Time complexity reduction

Theorems 4 and 5 provide a new worst case bound for space required to solve the dated tree reconciliation problem. In this section we apply these asymptotic bounds to provide a reduction to the cubic time complexity bound faced by the Improved Node Mapping algorithm, and prove that for a select set of tree topologies it is possible to solve the dated tree reconciliation problem in sub-quadratic time.

A sub-quadratic space requirement is achieved by storing a sublinear number of mapping sites for each parasite node. A sub-cubic time complexity bound may be inferred in this same manner as the time complexity bound is also directly correlated to the number of mapping sites stored for each parasite node.

The time complexity analysis for the Improved Node Mapping algorithm considered herein is constructed in terms of the total number of host and parasite nodes, O(n). Within this context we assume the total number of nodes is approximately equal, in line with the majority of coevolutionary analysis literature [29, 55]. By treating the number of nodes in both the host and parasite trees as approximately equal the time complexity may be formulated as the total number of parasite nodes, O(n), multiplied by the total number of mapping sites, m, stored for each parasite node, squared [55]. The total number of mapping sites is squared as all possible pairs must be considered to ensure the optimal mapping locations are inferred [66], and therefore the time complexity bound is bound by \(nm^2\).

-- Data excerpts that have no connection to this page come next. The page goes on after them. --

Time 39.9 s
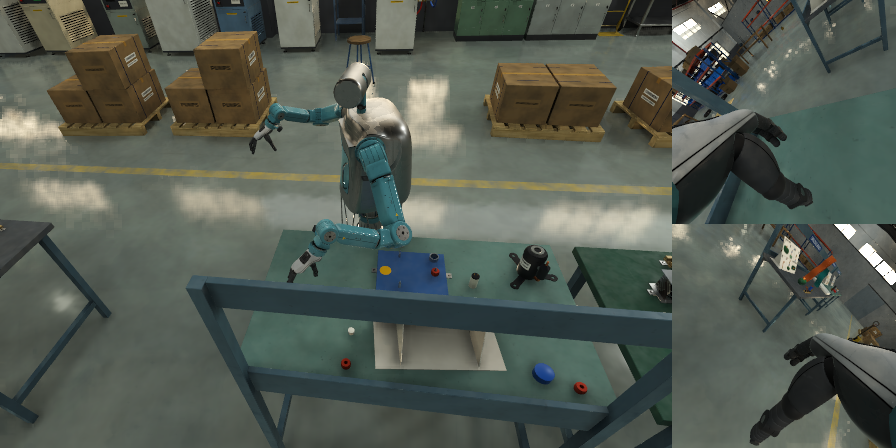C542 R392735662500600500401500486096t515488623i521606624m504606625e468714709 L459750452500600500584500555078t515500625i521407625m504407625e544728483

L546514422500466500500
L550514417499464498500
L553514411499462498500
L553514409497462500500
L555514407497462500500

The number of mapping sites in the worst case is O(n), however in the previous section it was shown that this value is sublinear for select tree topologies. Previous analysis considering the expected time complexity for solving the dated tree reconciliation problem has considered the distribution of m to be uniform [9]. If we consider the time complexity analysis in line with this prior analysis then m, the number of mapping sites for each parasite node, may be defined as:

Lemma 2

The average number of mapping sites, m,that need to be retained for each parasite node when solving the dated tree reconciliation problem for a tanglegram composed of trees produced under a Yule model is \(n^{0.42}\).

Lemma 3

The average number of mapping sites, m , that need to be retained for each parasite node when solving the dated tree reconciliation problem for a tanglegram composed of trees produced under a Uniform model is \(n^{0.58}\).

Proof

These results may be inferred by considering that the total space requirement \(n^{1.42}\) and \(n^{1.58}\) is representative of the total storage of n mapping sites and therefore on average there must be \(n^{0.42}\) and \(n^{0.58}\) stored for each mapping site respectively. \(\square\)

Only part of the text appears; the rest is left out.